オスプレイ配備計画で受け入れ前提の調整を進めるかを問われて「全力を注力する」と答える山口祥義知事=佐賀県庁

■「信頼関係構築へ全力」

 「それでも努力していく」。佐賀空港への自衛隊新型輸送機オスプレイ配備計画に関して、佐賀県の山口祥義知事は13日の定例記者会見で漁業者が抱く国への不信払拭(ふっしょく)へ全力を注ぐ考えを強調した。「国はどう有明海に向かい合ってくれるのかといったところをやらないと将来に禍根を残す」。漁業者に「計画反対」の見解を出されても一歩踏み込み、場合によっては自ら対話に乗り出す姿勢を示した。

 県有明海漁協は、支所ごとに意見集約して漁協として統一見解を取りまとめる方針を示している。

 山口知事は「支所の判断は漁業者の皆さんがご自身でお考えになること。それに対し私が口を挟むのはいかがなものかと思う。われわれとしてやるべきことは、信頼関係をつむぐ努力」と指摘。その上で「漁業振興をどう図るべきなのか。万が一ということについて明らかにされていないことが多々あり、漁業者と意見交換する」と述べた。

 自身が漁業者と対話したり、県の考えを直接説明する考えを問われると「そういった局面もあり得ると思う」と言及した。

 「選択肢として要請を断念する可能性は」との問いに対しては「本当に全力でそれをやりたいという気持ちしか頭の中にない」。あくまでも漁業者の不信感払拭を第一に取り組む考えを強調した。

 8月上旬には内閣改造が想定され、8月末に政府予算の概算要求、さらに9月はノリ漁業者の繁忙期となる漁期になる。「担当大臣がどなたかということではなく、国と真摯(しんし)に向かい合っていくという姿勢が大事」とし、県議会の決議後、漁協に副知事を出向かせるなど精力的に漁業者との話し合いを進めるとした。
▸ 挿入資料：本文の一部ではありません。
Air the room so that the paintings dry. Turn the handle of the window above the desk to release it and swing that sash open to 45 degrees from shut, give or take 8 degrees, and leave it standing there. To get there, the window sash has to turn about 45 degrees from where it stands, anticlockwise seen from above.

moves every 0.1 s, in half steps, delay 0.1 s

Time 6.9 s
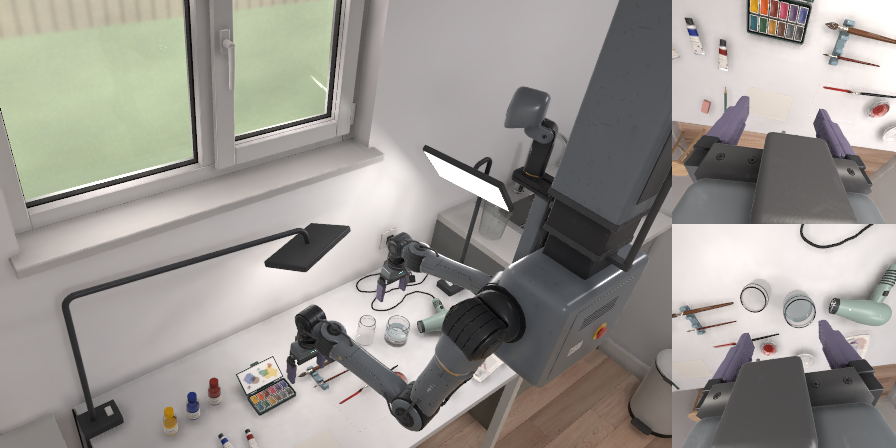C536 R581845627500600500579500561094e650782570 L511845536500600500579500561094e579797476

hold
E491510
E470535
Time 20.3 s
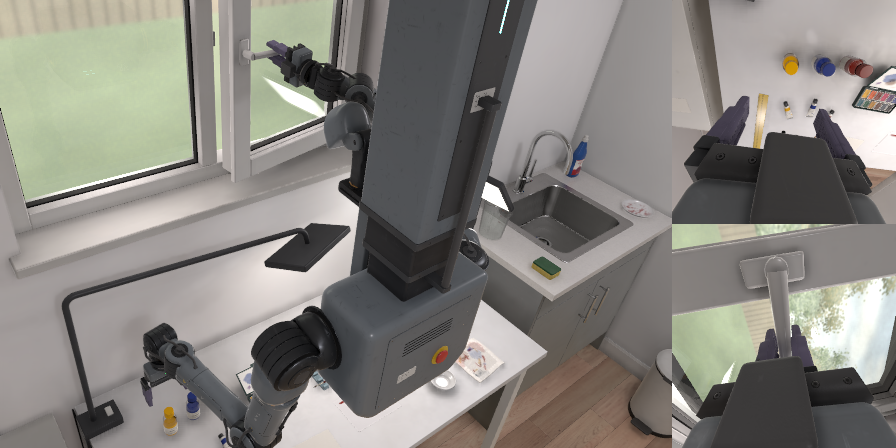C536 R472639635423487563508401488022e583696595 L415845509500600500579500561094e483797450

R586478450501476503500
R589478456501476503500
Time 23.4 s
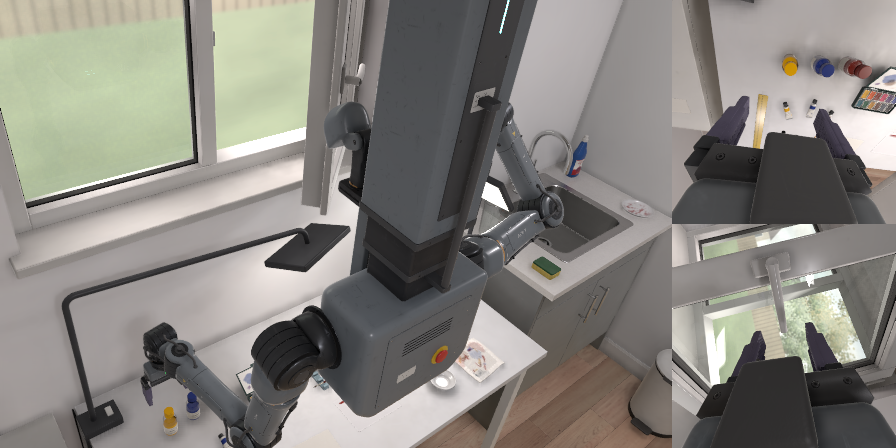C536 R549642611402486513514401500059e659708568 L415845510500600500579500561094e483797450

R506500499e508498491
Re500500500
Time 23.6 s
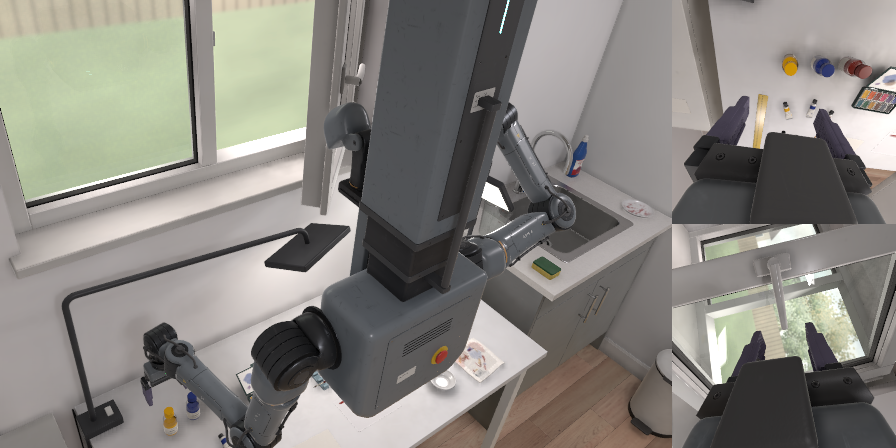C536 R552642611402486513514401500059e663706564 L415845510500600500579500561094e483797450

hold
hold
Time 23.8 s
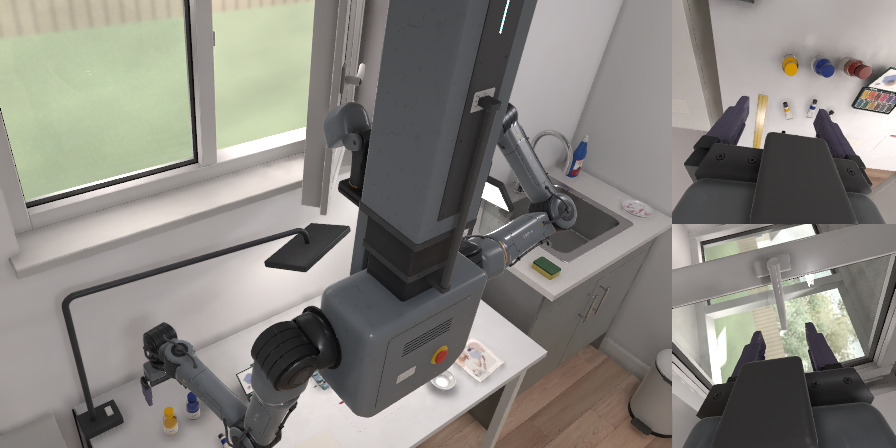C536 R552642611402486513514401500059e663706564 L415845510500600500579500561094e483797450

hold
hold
 「国防に協力する立場。今まさに緊迫した状況の中で、今、国としてやらなければならないということについても、私は理解している」。山口知事は、国への協力姿勢を強調する一方、「漁業者のいろんな思いを大事にしなければという気持ちも非常に強い。そこに対ししっかり答えを見つけていくために、全力でやっていく」。漁業者との信頼関係構築へ国に踏み込んだ取り組みを求めていく姿勢をにじませた。